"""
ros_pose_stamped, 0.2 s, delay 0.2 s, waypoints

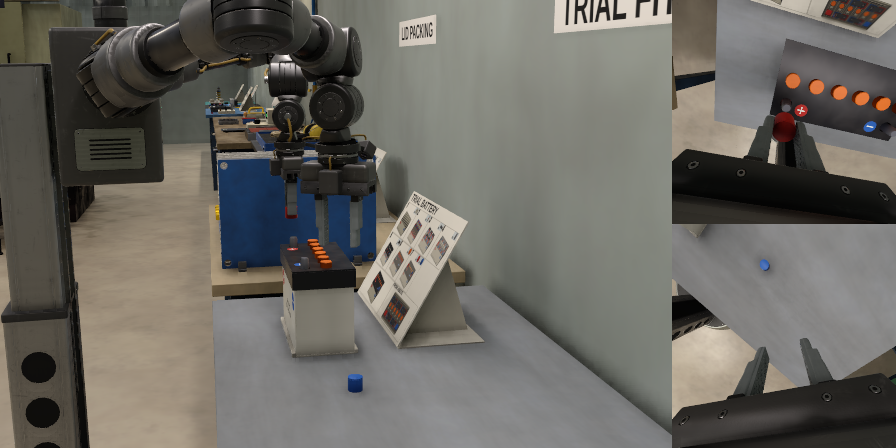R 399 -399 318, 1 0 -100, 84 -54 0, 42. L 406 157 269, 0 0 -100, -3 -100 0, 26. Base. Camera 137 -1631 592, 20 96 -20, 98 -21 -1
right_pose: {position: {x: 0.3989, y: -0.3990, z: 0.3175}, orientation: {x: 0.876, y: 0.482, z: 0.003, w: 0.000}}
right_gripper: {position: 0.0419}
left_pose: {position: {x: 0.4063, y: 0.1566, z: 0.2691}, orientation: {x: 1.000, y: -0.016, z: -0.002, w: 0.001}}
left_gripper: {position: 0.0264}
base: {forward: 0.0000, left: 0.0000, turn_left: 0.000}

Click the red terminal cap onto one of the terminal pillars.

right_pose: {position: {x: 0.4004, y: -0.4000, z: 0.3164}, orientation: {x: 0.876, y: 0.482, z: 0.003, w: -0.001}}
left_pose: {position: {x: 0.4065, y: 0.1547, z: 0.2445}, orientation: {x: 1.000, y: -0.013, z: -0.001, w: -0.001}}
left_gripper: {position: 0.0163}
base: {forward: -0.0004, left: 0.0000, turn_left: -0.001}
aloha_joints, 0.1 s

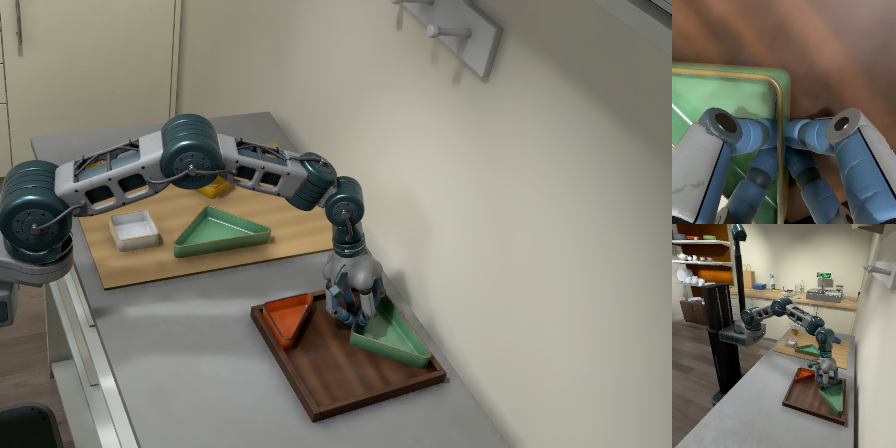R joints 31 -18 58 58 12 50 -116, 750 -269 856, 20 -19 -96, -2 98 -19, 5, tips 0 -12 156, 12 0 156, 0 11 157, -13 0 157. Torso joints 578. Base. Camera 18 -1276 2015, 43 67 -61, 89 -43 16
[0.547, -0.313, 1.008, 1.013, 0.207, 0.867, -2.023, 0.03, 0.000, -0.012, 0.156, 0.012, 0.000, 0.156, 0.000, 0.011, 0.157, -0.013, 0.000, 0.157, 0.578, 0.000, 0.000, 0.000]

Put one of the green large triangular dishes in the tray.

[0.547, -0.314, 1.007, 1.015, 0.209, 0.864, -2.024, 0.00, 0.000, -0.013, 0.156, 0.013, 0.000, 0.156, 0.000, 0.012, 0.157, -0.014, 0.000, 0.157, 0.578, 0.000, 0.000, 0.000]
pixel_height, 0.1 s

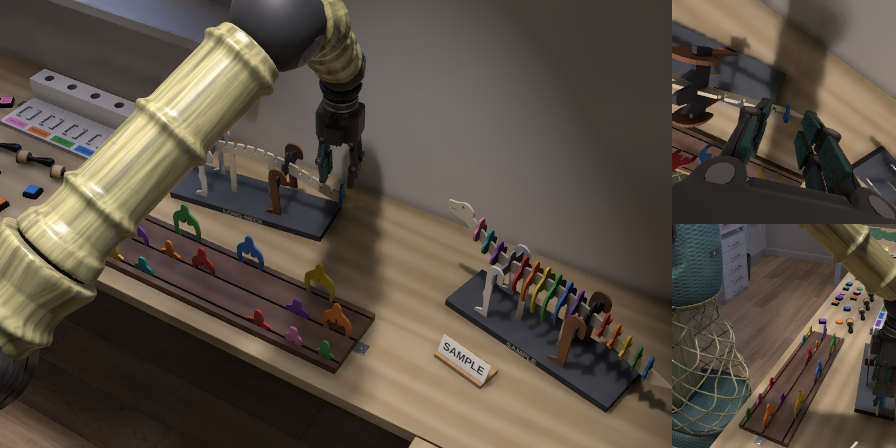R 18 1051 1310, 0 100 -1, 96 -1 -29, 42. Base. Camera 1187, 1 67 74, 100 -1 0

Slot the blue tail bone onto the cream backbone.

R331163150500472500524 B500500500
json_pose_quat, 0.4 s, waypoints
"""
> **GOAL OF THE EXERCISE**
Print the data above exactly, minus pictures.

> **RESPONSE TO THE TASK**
ros_pose_stamped, 0.2 s, delay 0.2 s, waypoints

R 399 -399 318, 1 0 -100, 84 -54 0, 42. L 406 157 269, 0 0 -100, -3 -100 0, 26. Base. Camera 137 -1631 592, 20 96 -20, 98 -21 -1
right_pose: {position: {x: 0.3989, y: -0.3990, z: 0.3175}, orientation: {x: 0.876, y: 0.482, z: 0.003, w: 0.000}}
right_gripper: {position: 0.0419}
left_pose: {position: {x: 0.4063, y: 0.1566, z: 0.2691}, orientation: {x: 1.000, y: -0.016, z: -0.002, w: 0.001}}
left_gripper: {position: 0.0264}
base: {forward: 0.0000, left: 0.0000, turn_left: 0.000}

Click the red terminal cap onto one of the terminal pillars.

right_pose: {position: {x: 0.4004, y: -0.4000, z: 0.3164}, orientation: {x: 0.876, y: 0.482, z: 0.003, w: -0.001}}
left_pose: {position: {x: 0.4065, y: 0.1547, z: 0.2445}, orientation: {x: 1.000, y: -0.013, z: -0.001, w: -0.001}}
left_gripper: {position: 0.0163}
base: {forward: -0.0004, left: 0.0000, turn_left: -0.001}
aloha_joints, 0.1 s

R joints 31 -18 58 58 12 50 -116, 750 -269 856, 20 -19 -96, -2 98 -19, 5, tips 0 -12 156, 12 0 156, 0 11 157, -13 0 157. Torso joints 578. Base. Camera 18 -1276 2015, 43 67 -61, 89 -43 16
[0.547, -0.313, 1.008, 1.013, 0.207, 0.867, -2.023, 0.03, 0.000, -0.012, 0.156, 0.012, 0.000, 0.156, 0.000, 0.011, 0.157, -0.013, 0.000, 0.157, 0.578, 0.000, 0.000, 0.000]

Put one of the green large triangular dishes in the tray.

[0.547, -0.314, 1.007, 1.015, 0.209, 0.864, -2.024, 0.00, 0.000, -0.013, 0.156, 0.013, 0.000, 0.156, 0.000, 0.012, 0.157, -0.014, 0.000, 0.157, 0.578, 0.000, 0.000, 0.000]
pixel_height, 0.1 s

R 18 1051 1310, 0 100 -1, 96 -1 -29, 42. Base. Camera 1187, 1 67 74, 100 -1 0

Slot the blue tail bone onto the cream backbone.

R331163150500472500524 B500500500
json_pose_quat, 0.4 s, waypoints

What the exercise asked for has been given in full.